I’ve been single for a month now and really haven’t had to talk about it too much. I made announcements to my family and a few close friends and I suppose the rest has taken care of itself.
Either that or I don’t know very many people.
One person on the short list is Mr. Futon Shop, the guy down the street who sold me a spare futon and an autumn blanket about a week before the breakup. He’s a loud fella with a few gold teeth and kinky salt-and-pepper hair that he wears in pompadour. It’s the closest thing I’ve seen to a Japanese ‘fro.
He didn’t know anything about my ex, but she came to visit last month and we were spotted by MRS. Futon Shop while walking around town.
A few weeks of work and gossip later, I strolled over to Mr. Futon Shop’s to see if he could recommend a tailor to me, as I needed a pair of pants hemmed. I barely got “Please excuse me for intruding and barging into your fine Futon Shop, Mr. Futon Shop” out of my mouth when he bellowed,
“Oh, Mac! Who’s this dish you were walking around town with? NOW I know why you needed an extra futon! Eh? Eh? Am I right?”
I was quite unprepared to talk about the situation in Japanese, but I thought it might be good to practice on someone who probably didn’t care all that much.
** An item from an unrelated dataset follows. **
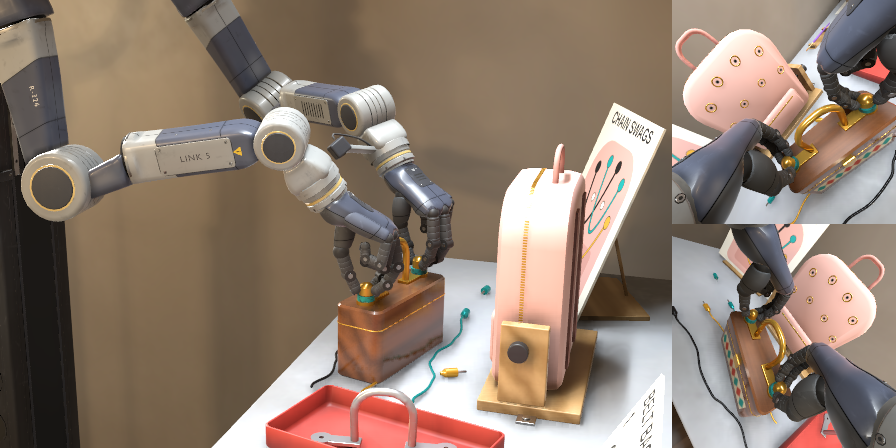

That was a miscalculation, but I proceeded to tell him that we had broken up.
We did it mostly because our lives are heading in different directions and are showing no signs of getting any closer. We had been long-distance for over two years and needed to focus on our own stuff.
In response to this careful and thoughtful explanation, I got a gruff,
“Bah! You know what you should’ve done? You shoulda said, ‘Shut up and follow me wherever I go!’ I said that to Mrs. Futon Shop and look at us!”
Keep in mind that fifty to sixty seconds before this, I was thinking about a pair of pants that was an inch too long.
I’m not sure how long it would’ve taken me to fashion any kind of answer to this staggeringly 1950s comment, but I didn’t have to worry because a gentle voice came out from behind a stack of futon blankets to my left:
“Ohhh, Mr. Futon Shop, kids these days don’t think like that. Times are different and talking like that would never work.”
I hadn’t even seen the little old man in his seventies seated casually on a chair against the wall.
His eyebrows were easily as wide as his face, and thus he became Mr. Eyebrows. He didn’t have the look of a customer waiting for his futon mattress to be cleaned or repaired, and a quick glance at the table next to him revealed a cup of tea on a saucer.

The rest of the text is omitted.